Proces tworzenia jednostek został porównany do kreacji bohatera w typowej grze RPG, tylko oczywiście na znacznie większą skalę. Będą one oczywiście zdobywały na polu walki doświadczenie, a wraz z postępami w rozgrywce staną sie dla nich dostępne liczne ulepszenia. Gra nastawiona jest na tryb multiplayer - rozgrywka w nim to nieustanna, globalna walka – gracz po zalogowaniu się zobaczy mapę świata, na której będą zaznaczone aktualnie trwające potyczki. Będzie mógł wybrać stronę konfliktu, przybliżyć kamerę do miejsca, które go interesuje i przejąć w nim kontrolę nad konkretnymi jednostkami armii.
Co 24 godziny gra będzie sumować wygrane i przegrane każdej ze stron i odpowiednio przesuwać linie frontu. W jednej bitwie będzie mogło brać udział do 12 graczy. Im będzie ich więcej, tym mniej jednostek zostanie oddane pod ich kontrolę - każdemu zostanie przydzielona ich odpowiednia ilość, zależnie od ogólnej liczby wojska podczas konkretnej potyczki. Skoncentrowanie na rozgrywce online jest tak duże, że nawet walki w trybie quick match będą się zaliczać do globalnej wojennej statystyki – opcja szybkich potyczek w trybie dla pojedynczego gracza będzie domyślnie wyłączona.

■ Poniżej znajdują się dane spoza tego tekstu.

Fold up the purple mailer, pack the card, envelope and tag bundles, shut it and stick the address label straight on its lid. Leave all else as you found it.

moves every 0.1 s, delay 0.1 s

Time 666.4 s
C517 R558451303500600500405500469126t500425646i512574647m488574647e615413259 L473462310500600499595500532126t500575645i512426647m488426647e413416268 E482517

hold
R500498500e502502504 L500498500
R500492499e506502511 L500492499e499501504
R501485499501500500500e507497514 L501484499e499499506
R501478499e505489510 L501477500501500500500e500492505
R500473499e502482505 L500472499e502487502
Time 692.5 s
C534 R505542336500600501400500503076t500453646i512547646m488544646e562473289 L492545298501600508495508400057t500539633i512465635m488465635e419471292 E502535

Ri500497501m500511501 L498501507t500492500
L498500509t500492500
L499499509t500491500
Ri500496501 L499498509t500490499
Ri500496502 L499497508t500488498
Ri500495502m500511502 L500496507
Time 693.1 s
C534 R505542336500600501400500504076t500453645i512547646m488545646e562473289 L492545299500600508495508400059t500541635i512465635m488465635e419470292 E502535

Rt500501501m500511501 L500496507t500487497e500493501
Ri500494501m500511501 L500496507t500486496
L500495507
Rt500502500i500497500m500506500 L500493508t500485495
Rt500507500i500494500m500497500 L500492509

Na koniec najciekawsza wiadomość - swoją wypowiedź pracownik Ubisoftu zakończył zdaniem „Tom Clancy's EndWar ukaże się w lutym 2008 roku, w wersjach na Xboksa 360, PS3 i PC”. To duże zaskoczenie, gdyż do tej pory grę zapowiadano jako tworzoną specjalnie i wyłącznie pod konsole nowej generacji. Czyżby przekonanie, że ktoś wcześniej już ujawnił tę informację doprowadziło do takiego niespodziewanego oświadczenia? Wyciek kontrolowany czy też nie – mało ważne. Ważne, że pecetowcy również doczekają się pierwszej strategii sygnowanej przez Toma Clancy'ego. Co za czasy - żeby właściciele PC musieli martwić się, czy jakiś RTS wyjdzie również na ich maszyny...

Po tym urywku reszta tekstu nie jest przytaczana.